With the federal judiciary’s help, he has fought, blocked, terrorized immigrants and refugees in the cruelest and most relentless ways. None of the tens of millions of refugees needing homes worldwide are being admitted to America, and even legal immigration has been almost totally halted.
ICE raiding squads have terrified millions of undocumented workers, often resulting in imprisonment, separation from children, and deportation. This has delighted his supporters and horrified Democrats and progressives.
Certainly, immigration will return, if for no other reason than big business needs it to grow and provide cheap labor. The U.S. Chamber of Commerce hates helping the poor but always fights for more immigrants.
Lee has traced xenophobia all the way back to the American Revolution, and she has followed it closely through the Trump years.
Ever since Trump launched his presidential campaign, she writes, Trump vowed to beef up border security, ban Muslim immigrants, and deport every undocumented person living in the United States.

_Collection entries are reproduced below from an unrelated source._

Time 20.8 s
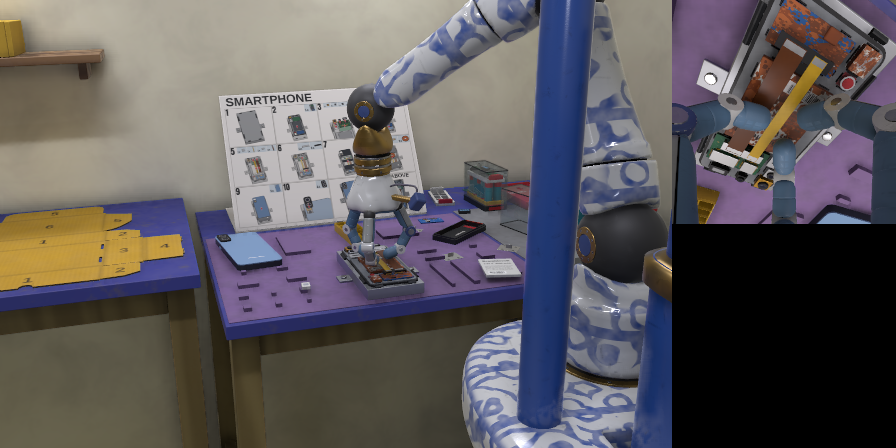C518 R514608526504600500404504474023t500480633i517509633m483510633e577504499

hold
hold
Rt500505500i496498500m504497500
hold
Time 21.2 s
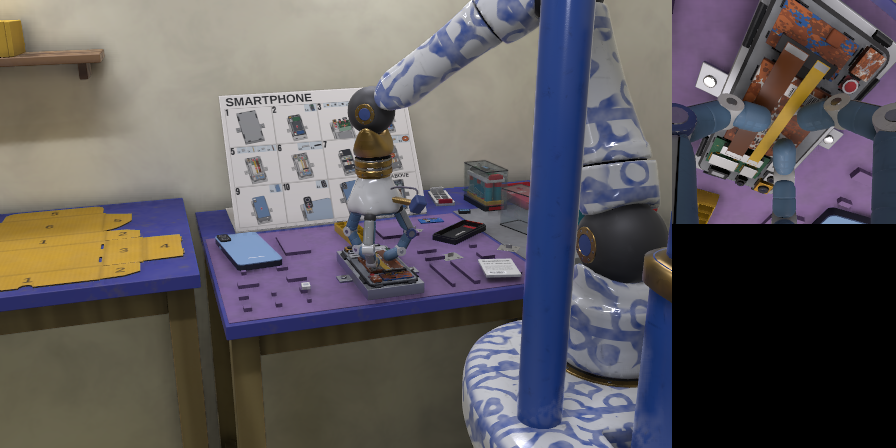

There are believed to be 11 million undocumented workers in America; he also pledged to build a massive wall along our southern border with Mexico.

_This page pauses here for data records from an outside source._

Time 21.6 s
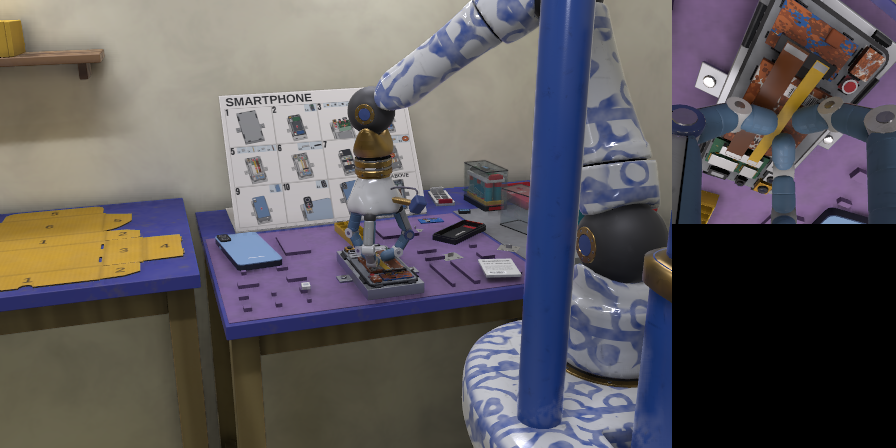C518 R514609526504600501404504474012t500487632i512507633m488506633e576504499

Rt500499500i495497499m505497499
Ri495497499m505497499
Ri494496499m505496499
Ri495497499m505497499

He would bully Mexico into paying for it, he promised. As the Republican Party’s official nominee, his shockingly extreme and divisive views were suddenly being repeated and amplified by a growing number of voters and politicians and a mushrooming alternative far-right media verse.
Increasingly, they have entered the mainstream.
His opening theme was classically xenophobic – “Make America Great Again,” the mantra of xenophobic demagogues throughout American political history. Hatred and paranoia were patriotic once more, and not for the first time.
The idea was always the same: the whiter America was, the greater. Nativists and white nationalists heard the call. David Duke, a national leader of the Ku Klux Klan, endorsed Trump right away. Finally, he wrote.
Speaker after speaker at that convention painted an awful and frightening portrait of a country under siege by immigrant criminals, terrorists, and gang members.
Former New York City Mayor Rudy Giuliana – one of Trump’s most determined warriors and shameless liars – told the convention that Hillary Clinton would support “open borders” that would admit hordes of Syrian refugees posing as operatives but who are terrorists heading for Western Europe and the United States to kill us.
None of this turned out to be true, but Trump claimed that was because his policies worked.
It marked the first time Catch-22 would be the inspiration for American domestic and foreign policy but not the last.
U.S. Senator Jeff Sessions, the next U.S. Attorney General, falsely claimed that 350,000 people had succeeded in crossing American borders illegally “every single year.” He also blamed immigrants for taking away jobs from Americans.
We know now, and some people knew then, that almost all of Trump’s statements and the other convention speakers were either blatantly false or grossly misleading. Immigrants commit far less crime than American citizens.
But Trump has revised the idea of truth to his followers. Truth is no longer what is real, but what he says is real. Thus it cannot be challenged, disproven, or denied. Anyone who suggests otherwise is a “fake” person or a “loser” or an enemy.
Trump also learned that there were no consequences for lying for his followers, especially when it came to xenophobia.
The crowd at the Republican convention went wild when Trump identified immigration as one of the greatest threats to the United States, and he promised to restore America’s “immigration security.”
He was repeatedly interrupted by cheers, applause, and chants of “Build The Wall,” which became a successful Presidential campaign’s trademark cheer.
The immigration story I grew up with was of a generous and tolerant nation opening up its arms to the suffering of the poor and needy.
We were a melting pot, leading the world in immigration and refuge, a country that valued its image as a haven for refugees. Politicians referred to us as a “nation of immigrants.”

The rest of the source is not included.